Artemis and ACT can be downloaded and run as standalone tools and used to browse indexed BAM, VCF (Variant Call Format) and BCF (Binary VCF) files on a users local machine. Please see our GitHub page for additional information, download and installation instructions.

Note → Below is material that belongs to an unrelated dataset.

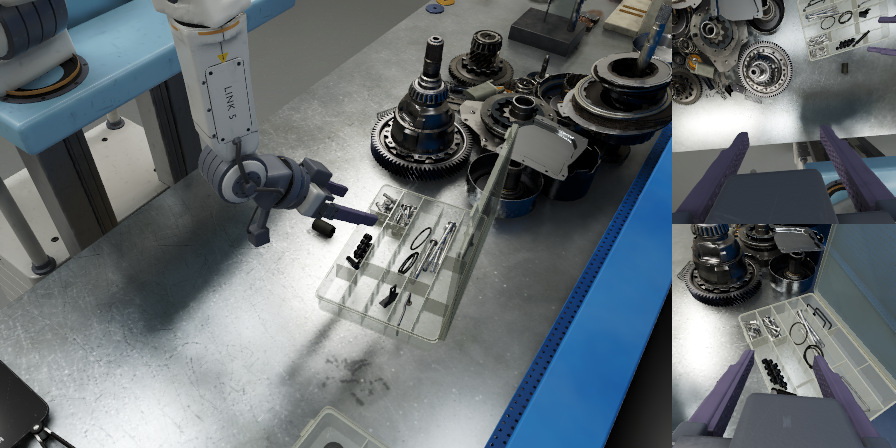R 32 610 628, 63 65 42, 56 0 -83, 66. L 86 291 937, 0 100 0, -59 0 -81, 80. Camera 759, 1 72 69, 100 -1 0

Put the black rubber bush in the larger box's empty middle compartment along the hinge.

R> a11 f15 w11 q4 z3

Artemis and ACT read BAM files that has been sorted and indexed using SAMtools. This provides an integrated BamView panel displaying sequence alignment mappings to a reference sequence (see Example 1 above).
Variant Call Format (VCF) files can also be read (see Example 3 above). The VCF files need to be compressed and indexed using bgzip and tabix respectively (see the tabix manual and download page). The compressed file gets read in (e.g. file.vcf.gz) and below are the commands for generating this from a VCF file:
bgzip file.vcf tabix -p vcf file.vcf.gz
Alternatively a BCF file can be indexed with BCFtools and read into Artemis or ACT.
As with reading in multiple BAM files, it is possible to read a number of (compressed and indexed) VCF files by listing their full paths in a single file. They then get displayed in separate rows in the VCF panel.